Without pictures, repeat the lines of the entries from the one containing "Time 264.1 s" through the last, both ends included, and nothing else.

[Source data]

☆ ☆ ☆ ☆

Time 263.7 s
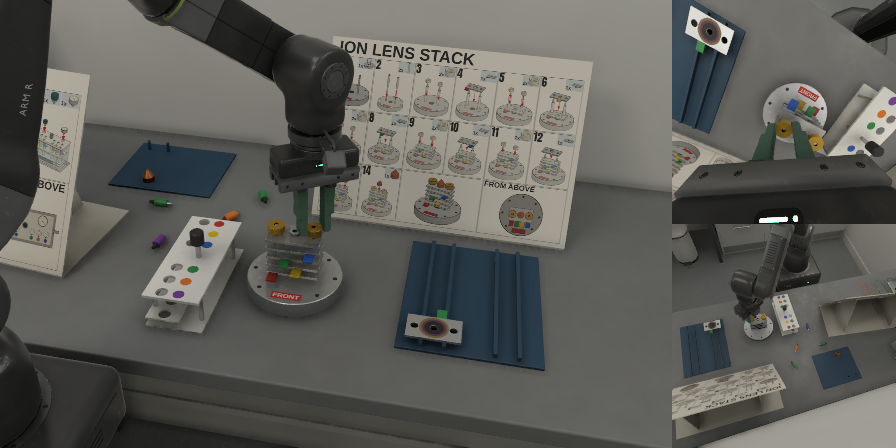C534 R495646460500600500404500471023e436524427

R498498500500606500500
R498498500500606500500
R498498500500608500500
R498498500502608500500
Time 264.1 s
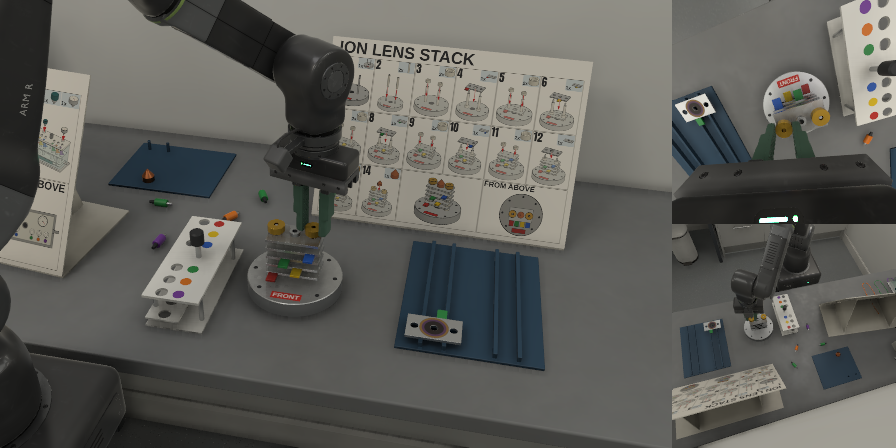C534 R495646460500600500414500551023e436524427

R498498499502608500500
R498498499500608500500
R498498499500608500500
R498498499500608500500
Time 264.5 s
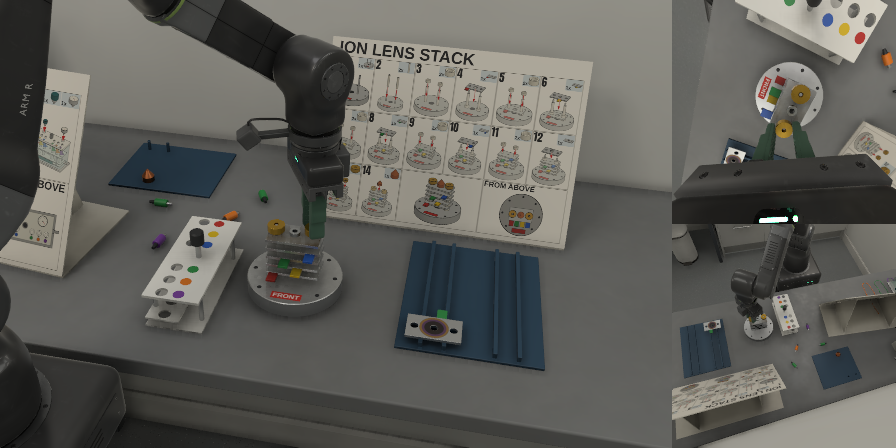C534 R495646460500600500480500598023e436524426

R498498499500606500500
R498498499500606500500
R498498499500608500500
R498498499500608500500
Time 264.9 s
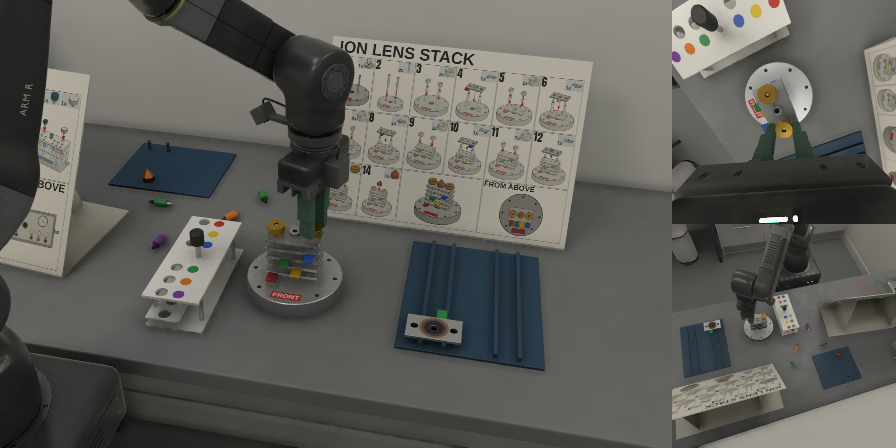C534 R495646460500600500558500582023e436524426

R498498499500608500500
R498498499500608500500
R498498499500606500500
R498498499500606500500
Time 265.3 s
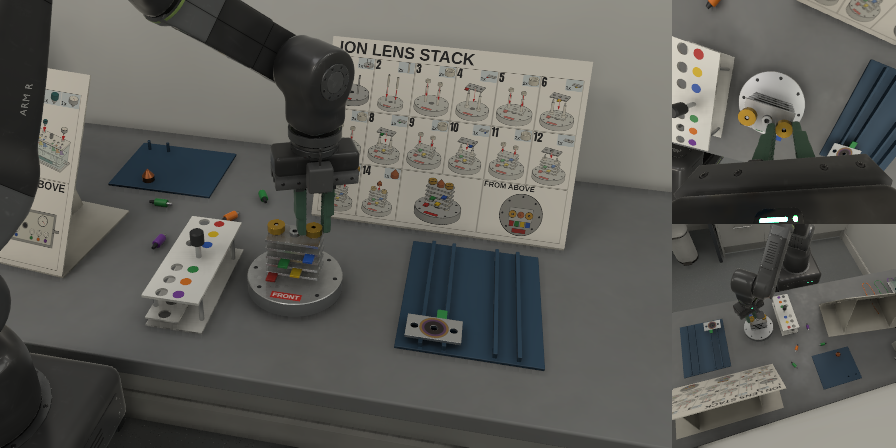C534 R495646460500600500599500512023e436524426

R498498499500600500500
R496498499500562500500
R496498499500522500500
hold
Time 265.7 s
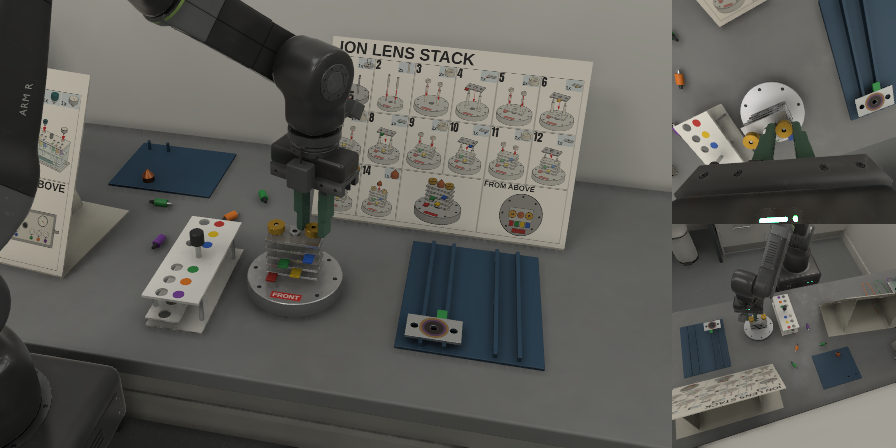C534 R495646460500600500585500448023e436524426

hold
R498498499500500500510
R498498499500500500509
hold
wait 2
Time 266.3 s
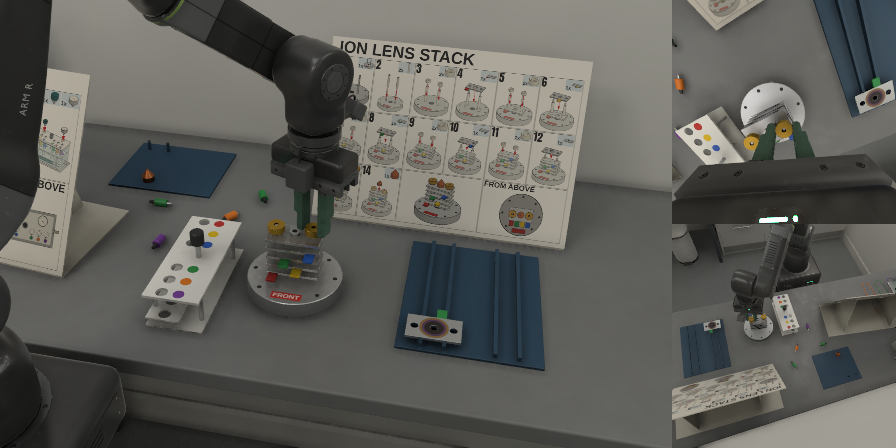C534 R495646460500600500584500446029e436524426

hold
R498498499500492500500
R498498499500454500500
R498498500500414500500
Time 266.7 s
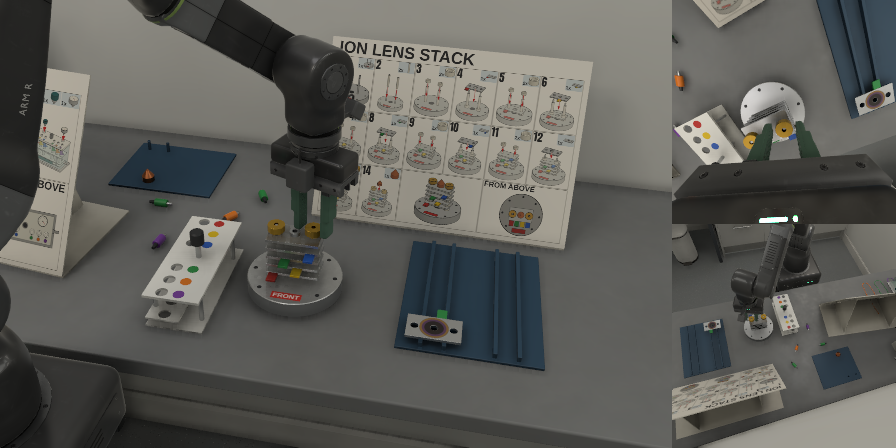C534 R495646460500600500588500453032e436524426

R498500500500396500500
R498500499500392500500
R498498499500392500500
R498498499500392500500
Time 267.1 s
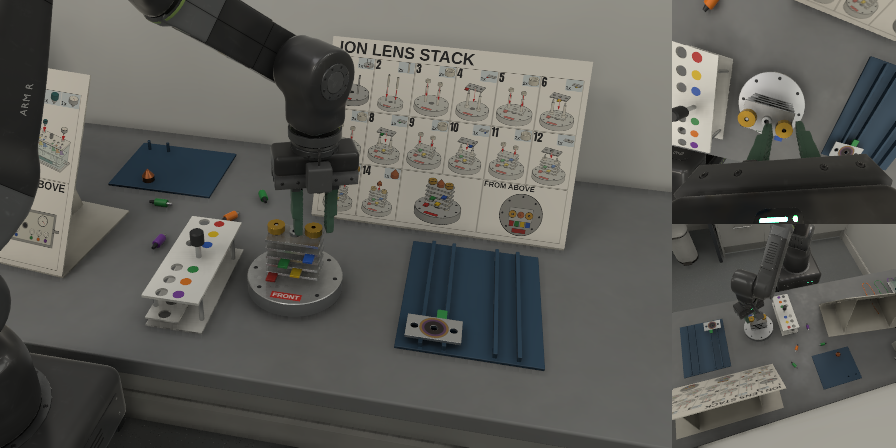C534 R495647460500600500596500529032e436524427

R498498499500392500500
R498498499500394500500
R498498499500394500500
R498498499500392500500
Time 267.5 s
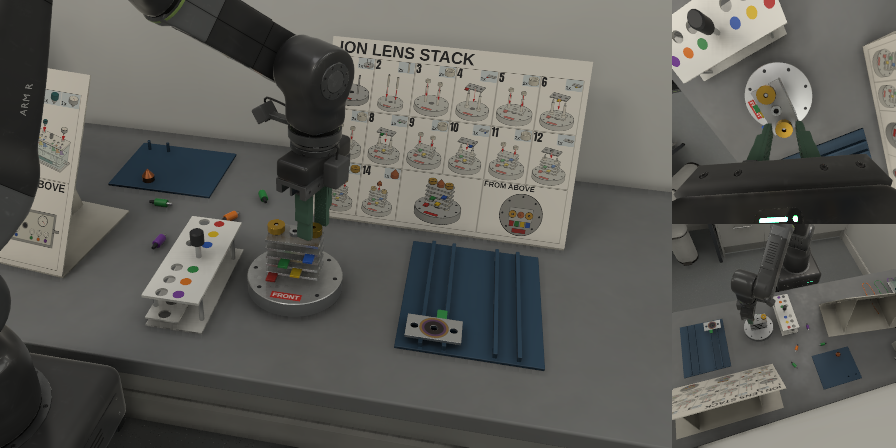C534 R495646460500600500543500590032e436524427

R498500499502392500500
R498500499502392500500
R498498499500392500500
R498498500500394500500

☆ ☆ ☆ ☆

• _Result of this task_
Time 264.1 s
C534 R495646460500600500414500551023e436524427

R498498499502608500500
R498498499500608500500
R498498499500608500500
R498498499500608500500
Time 264.5 s
C534 R495646460500600500480500598023e436524426

R498498499500606500500
R498498499500606500500
R498498499500608500500
R498498499500608500500
Time 264.9 s
C534 R495646460500600500558500582023e436524426

R498498499500608500500
R498498499500608500500
R498498499500606500500
R498498499500606500500
Time 265.3 s
C534 R495646460500600500599500512023e436524426

R498498499500600500500
R496498499500562500500
R496498499500522500500
hold
Time 265.7 s
C534 R495646460500600500585500448023e436524426

hold
R498498499500500500510
R498498499500500500509
hold
wait 2
Time 266.3 s
C534 R495646460500600500584500446029e436524426

hold
R498498499500492500500
R498498499500454500500
R498498500500414500500
Time 266.7 s
C534 R495646460500600500588500453032e436524426

R498500500500396500500
R498500499500392500500
R498498499500392500500
R498498499500392500500
Time 267.1 s
C534 R495647460500600500596500529032e436524427

R498498499500392500500
R498498499500394500500
R498498499500394500500
R498498499500392500500
Time 267.5 s
C534 R495646460500600500543500590032e436524427

R498500499502392500500
R498500499502392500500
R498498499500392500500
R498498500500394500500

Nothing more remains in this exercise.